You may also want to have a look PHP Normalizer.
Make sure you are writing the CSV file as UTF-8. See http://www.php.net/manual/en/function.fwrite.php#55054 if you are unsure how to.
(Also, your sql table should be using utf8, not latin1)
It's up to you to decide which charset encoding you'll use for writing your CSV file (but, note, that must be a concious decision on your part).

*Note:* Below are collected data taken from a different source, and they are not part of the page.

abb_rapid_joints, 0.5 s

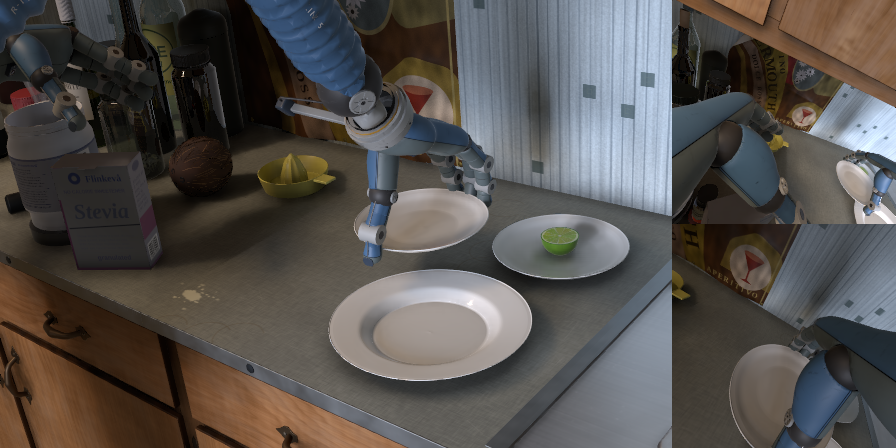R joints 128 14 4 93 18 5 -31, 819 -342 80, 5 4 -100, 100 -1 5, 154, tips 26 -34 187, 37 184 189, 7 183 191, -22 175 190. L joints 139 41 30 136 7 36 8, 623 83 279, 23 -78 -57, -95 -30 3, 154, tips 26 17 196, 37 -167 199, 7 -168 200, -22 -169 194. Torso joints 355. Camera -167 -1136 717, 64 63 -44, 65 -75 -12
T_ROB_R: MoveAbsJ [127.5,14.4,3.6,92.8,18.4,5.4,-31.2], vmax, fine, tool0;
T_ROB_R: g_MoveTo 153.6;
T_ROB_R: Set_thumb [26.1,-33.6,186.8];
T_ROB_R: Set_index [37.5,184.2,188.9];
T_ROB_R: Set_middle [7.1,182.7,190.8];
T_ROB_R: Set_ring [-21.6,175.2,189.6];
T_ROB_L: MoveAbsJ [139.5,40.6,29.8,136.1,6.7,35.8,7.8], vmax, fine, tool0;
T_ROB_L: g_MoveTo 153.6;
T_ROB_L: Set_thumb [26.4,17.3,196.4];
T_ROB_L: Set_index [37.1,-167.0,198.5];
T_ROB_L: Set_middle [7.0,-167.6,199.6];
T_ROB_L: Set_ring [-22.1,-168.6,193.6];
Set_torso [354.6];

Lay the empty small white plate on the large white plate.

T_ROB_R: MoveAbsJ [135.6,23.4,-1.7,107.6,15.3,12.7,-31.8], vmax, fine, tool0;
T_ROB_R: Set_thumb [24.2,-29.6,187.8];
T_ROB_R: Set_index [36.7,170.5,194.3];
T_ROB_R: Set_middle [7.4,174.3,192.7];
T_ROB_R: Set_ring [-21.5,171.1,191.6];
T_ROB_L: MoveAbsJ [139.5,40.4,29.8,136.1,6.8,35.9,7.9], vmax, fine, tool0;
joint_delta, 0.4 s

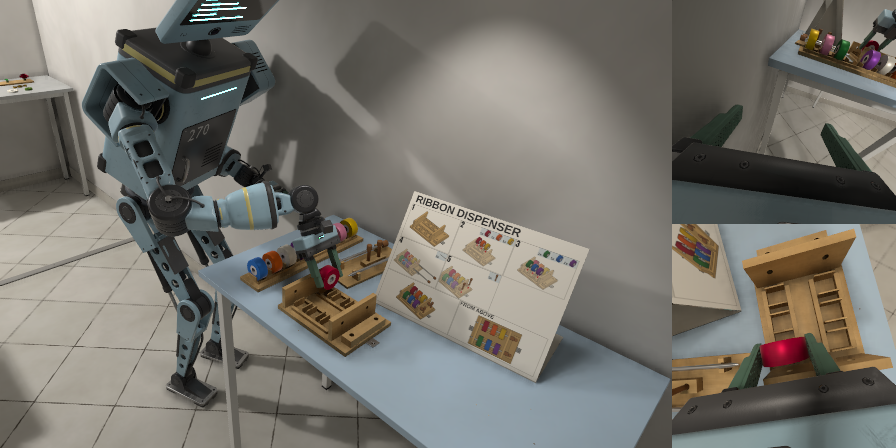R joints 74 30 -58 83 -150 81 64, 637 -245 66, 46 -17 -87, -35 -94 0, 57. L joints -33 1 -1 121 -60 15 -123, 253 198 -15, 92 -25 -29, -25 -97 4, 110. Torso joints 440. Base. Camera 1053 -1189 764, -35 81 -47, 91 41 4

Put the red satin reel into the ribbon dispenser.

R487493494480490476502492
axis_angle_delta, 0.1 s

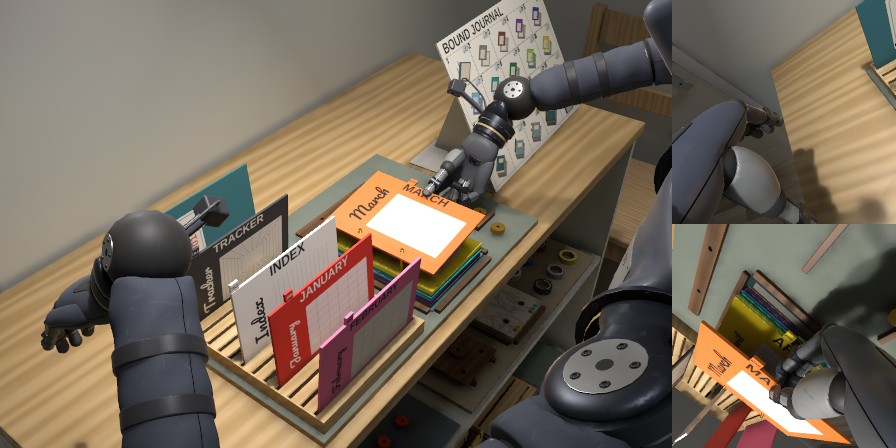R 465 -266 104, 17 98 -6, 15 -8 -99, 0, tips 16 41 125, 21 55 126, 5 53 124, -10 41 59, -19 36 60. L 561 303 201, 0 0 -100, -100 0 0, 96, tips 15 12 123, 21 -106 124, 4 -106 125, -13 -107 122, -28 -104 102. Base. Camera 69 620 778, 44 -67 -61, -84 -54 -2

Which charset encoding to use ? CSV does not defines a charset encoding - So I'd go for some Unicode charset, presumably UTF8. But some CSV consumers (eg Excel) might not be happy with it. If you are restricted to "western" langs, then latin1 or its variants (iso-8859-1 or iso-8859-15) might be more appropiate. But then (in any case, actually) you must think the conversion from user input to your particular encoding - and what to do if there are invalid characters.
(BTW: same consideration goes for the html-input-to-db conversion - you are using latin1 for your database, have you asked yourself what happens if the user types a non-latin1 character ? eg a japanese char ? ).